65th ISI World Statistics Congress 2025 | The Hague

65th ISI World Statistics Congress 2025 | The Hague

Assessment and Improvement of Data Quality Through Use of Auxiliary Information and Record Linkage

Organiser

WM
Wendy Martinez

Participants

  • WM
    Dr Wendy Martinez
    (Chair)

  • AM
    Andrew Martin
    (Presenter/Speaker)
  • Estimating missed links between administrative data lists using dual systems estimation

  • AH
    Dr Anders Holmberg
    (Presenter/Speaker)
  • Modernising probabilistic linking at the Australian Bureau of Statistics and its potential to improve multisource statistics production

  • KP
    Dr Krista Park
    (Presenter/Speaker)
  • Developing quality metrics and error in record linkage methodologies

  • Category: International Association of Survey Statisticians (IASS)

    Proposal Description

    Assessment and Improvement of Data Quality through Use of Auxiliary Information and Record Linkage

    As National Statistical Offices (NSOs) work to modernize their production of statistical information, they have come to rely more deeply on the integration of multiple data sources, such as data collected from a survey or census, administrative data, web scraping, satellite imagery, and third-party data. Many of the concepts, methods, technologies, and empirical properties of multiple-source work depend heavily on the use of record linkage, and on the availability and quality of auxiliary data.

    A record linkage system is required to successfully use data from multiple sources. Better understanding and quantification of the uncertainty in the linkage process (error and data quality) are needed to properly disseminate and utilize statistical products resulting from the use of integrated data sets.

    This session explores in depth five ongoing record linkage efforts being conducted in different NSOs: Australia, Canada, New Zealand, United Kingdom, and the United States. All speakers are confirmed have agreed to attend the World Congress, funding permitting. The following ideas will be addressed by the speakers.

    • Estimating the probabilities in the Fellegi-Sunter approach using new density estimation methods to reflect changes in name patterns and other demographic shifts.
    • Assessing improvements in linkages and linkage counts.
    • Exploring the effect of different blocking techniques and/or string comparator approaches on linkage rates.
    • Developing and implementing quality metrics and error calculations for the linking process, concentrating on managing error in the Fellegi-Sunter method.
    • Employing dual systems estimation to correct for missed links.
    • Providing open-source tools for fast implementation of record linkage (e.g., Bayesian, Fellegi-Sunter)

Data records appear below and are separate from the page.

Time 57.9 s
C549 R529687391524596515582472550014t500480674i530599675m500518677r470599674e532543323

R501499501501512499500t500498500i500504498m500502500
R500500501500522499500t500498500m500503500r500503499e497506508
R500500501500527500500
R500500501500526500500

    All participants are confirmed and agreed to abide by the GDPR and the ISI code of conduct.

    The organizer was unable to enter all participants in the online proposal system, because the system kept returning an error. So, participant information (name, email) and title of the talk are given below.

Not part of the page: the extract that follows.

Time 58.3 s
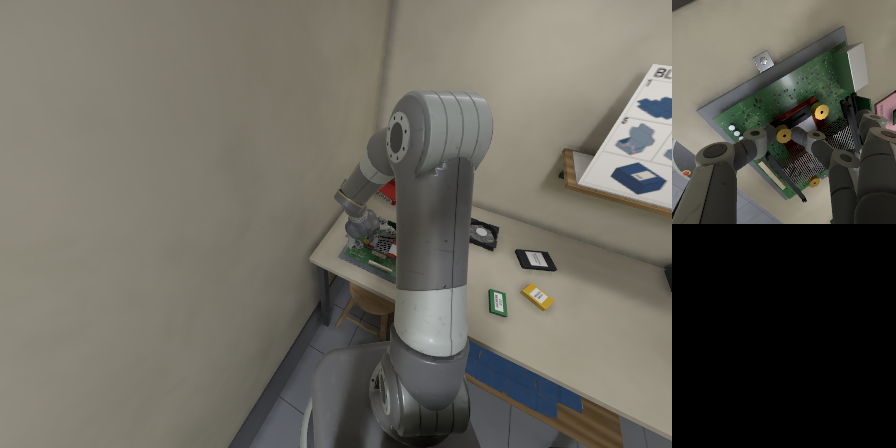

    Chair: John Eltinge, U.S. Census Bureau

    Paper A.1: Wendy Martinez (speaker), Krista Park, U.S. Census Bureau. wendy.l.martinez@census.gov Affiliation: IASC, IAOS, IASS
    Title: Developing Quality Metrics and Error in Record Linkage Methodologies.

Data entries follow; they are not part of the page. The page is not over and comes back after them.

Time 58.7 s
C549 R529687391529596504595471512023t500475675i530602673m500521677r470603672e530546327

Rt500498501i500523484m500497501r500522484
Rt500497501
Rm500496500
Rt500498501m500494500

    Paper A.2: Anders Holmberg (speaker), Daniel Elazar, Aymon Wuolanne, Australian Bureau of Statistics: anders.holmberg@abs.gov.au Affiliation: IAOS
    Title: Modernising probabilistic linking at the Australian Bureau of Statistics and its potential to improve multisource statistics production

    Paper A.3: Robin Linacre, Ministry of Justice, UK, robin.linacre@justice.gov.uk .
    Title: On Developing Splink: A Free Software Package for Probabilistic Record Linkage at Scale

    Paper A.4: Vince Galvin; co-authors Patrick Graham & Andrew Martin, all from Statistics New Zealand. vince.galvin@stats.govt.nz
    Title: “Estimating missed links between administrative data lists using dual systems estimation”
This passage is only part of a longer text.